Manny bent low and ran his hand over the impressions. The wrecker’s tire marks, where the dually had backed up to hook onto Jason’s truck for the ride to the police impound, remained clear and deep. Other tracks beside the wrecker’s were faint and growing fainter. “Rapidly aging,” as Unc taught him. Jason’s lug tires had made deep impressions. The other tire tracks beside it were narrower, lighter. “Anyone working the crime scene drive up here?” he asked.
“Jeeza! No way! My job was to make sure no one drove up here and messed things up.”
“Then whose car made these tracks?”
Willie stepped closer, careful not to disturb them, and squatted beside Manny. “These are the tracks the evidence tech cast this morning. We didn’t know anything about them except they weren’t any of our outfits. What do you make of them?”
Manny’s reputation often caught up with the real-life Senior Special Agent Tanno. He knew Willie had read his case write-ups in the FBI Bulletin, because he was asking about recent cases on the drive up here. Willie asked about the child abductor Manny caught at the Rosebud four years ago, and about the serial rapist and murderer at Lower Brulé two summers after that. Those cases set him apart from other investigators, and made them look at him with awe. Willie expected him to conjure up some insightful analysis, like the tracks belonged to a 1999 Chevy Lumina, and the tires are R78x14 Firestones. With one bad shock and driven by a midget transvestite missing two toes. But Manny didn’t have any magic answers. “All I know is they’re new mud-and-snows. And by the clarity of the impressions, they haven’t been run very much.”
“Jeeza. New tires. That’ll narrow it down.”
Manny nodded. How many times had Unc sent him out to help a friend who had blown a tire? Everyone around here rode skins on their cars, and people called them “maypops,” because they may pop at any time. Manny called them “willpops,” because with cords poking through the treadless rubber of the tires, flats were inevitable. Even government cars rode baldies. Only high-ranking folks with some stroke had new tires.
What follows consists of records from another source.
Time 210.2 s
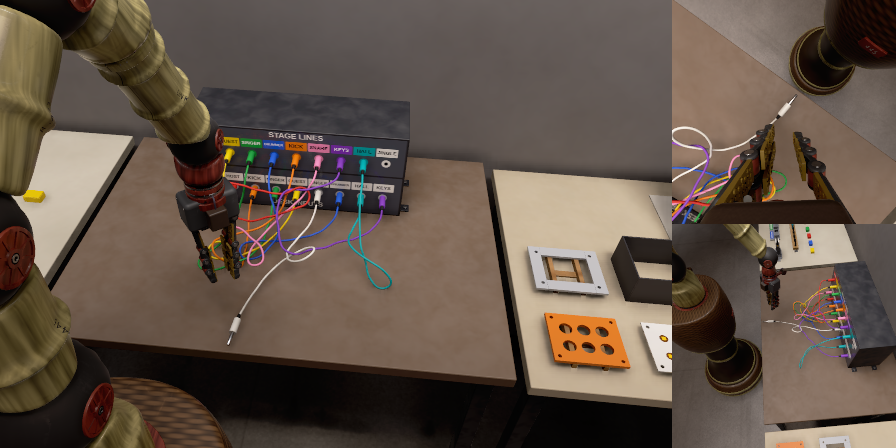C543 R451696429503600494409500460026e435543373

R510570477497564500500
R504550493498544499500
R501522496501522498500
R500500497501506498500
“You know anyone around here running new rubber?”
Willie shook his head. “The lieutenant bought a new Mustang last month, and there’s a few other new cars I’ve seen now and again. Could be a rental. Bet your Hertz got new tires.”
“Bet it does. What else did forensics find?”
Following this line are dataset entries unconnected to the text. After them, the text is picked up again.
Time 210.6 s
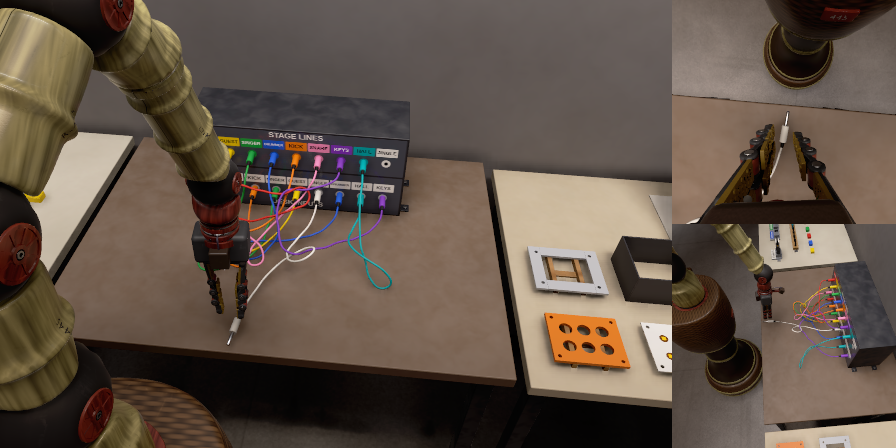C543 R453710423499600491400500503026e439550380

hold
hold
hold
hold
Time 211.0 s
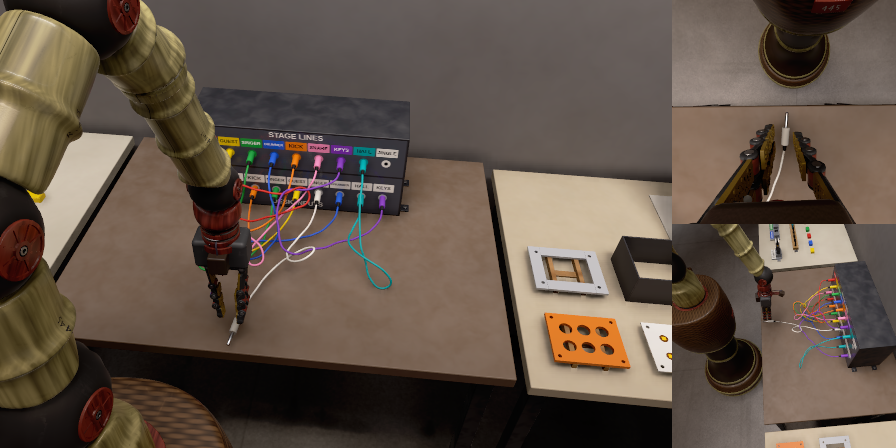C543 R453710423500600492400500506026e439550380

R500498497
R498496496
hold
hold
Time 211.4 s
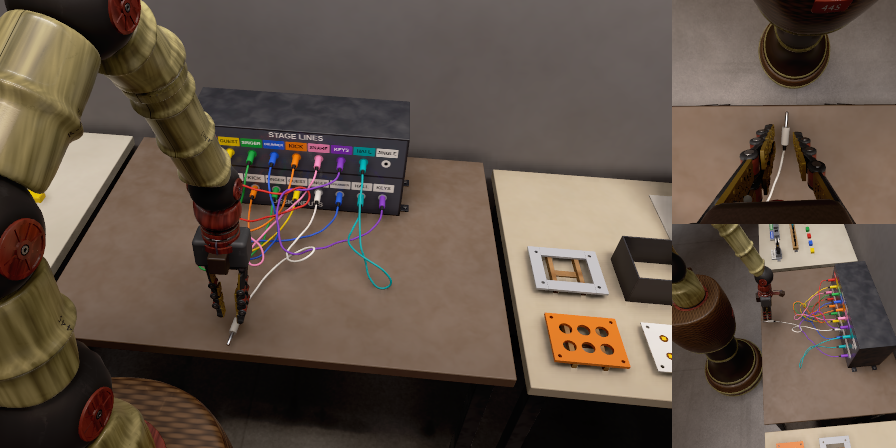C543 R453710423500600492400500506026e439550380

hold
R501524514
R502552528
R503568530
“Sweetgrass,” Willie answered. “I thought that was odd.”
“Sweetgrass is pretty common around here.”
“But not crushed up. Like someone conducted a ritual. That’s what Margaret uses in her ceremonies, crushed sweetgrass.”
“And nothing was said of the cut-grass?”
Willie’s smile faded. “What cut-grass?”
“Here.” Manny squatted and grabbed a spindly green stalk from the middle of the tire print where it had been run over and imbedded in the dirt. He touched the sharp slender leaf, and instantly blood appeared on his finger. “Now where does cut-grass grow in these parts?” he mumbled with his finger in his mouth.
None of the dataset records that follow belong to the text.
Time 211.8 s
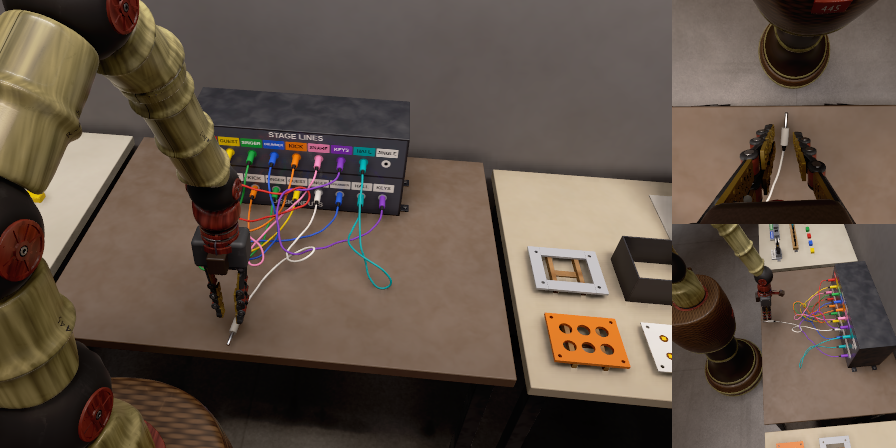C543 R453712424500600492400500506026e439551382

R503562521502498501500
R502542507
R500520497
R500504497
Willie dropped his head. “Riverbanks. Ponds. Places that are a hell of a lot wetter than this place.”
“Well, we haven’t found the Holy Grail.” Manny nudged Willie. “Just one more thing to keep in mind, though. Now show me precisely where Jason died.”
Willie pointed to a spot three yards from where Jason had parked. The depression in the dirt was blown clear, but the large pool of blackened blood showed Jason’s position where he was killed. Manny knelt and ran his hand over the dirt.
Willie knelt beside him. “Find something?”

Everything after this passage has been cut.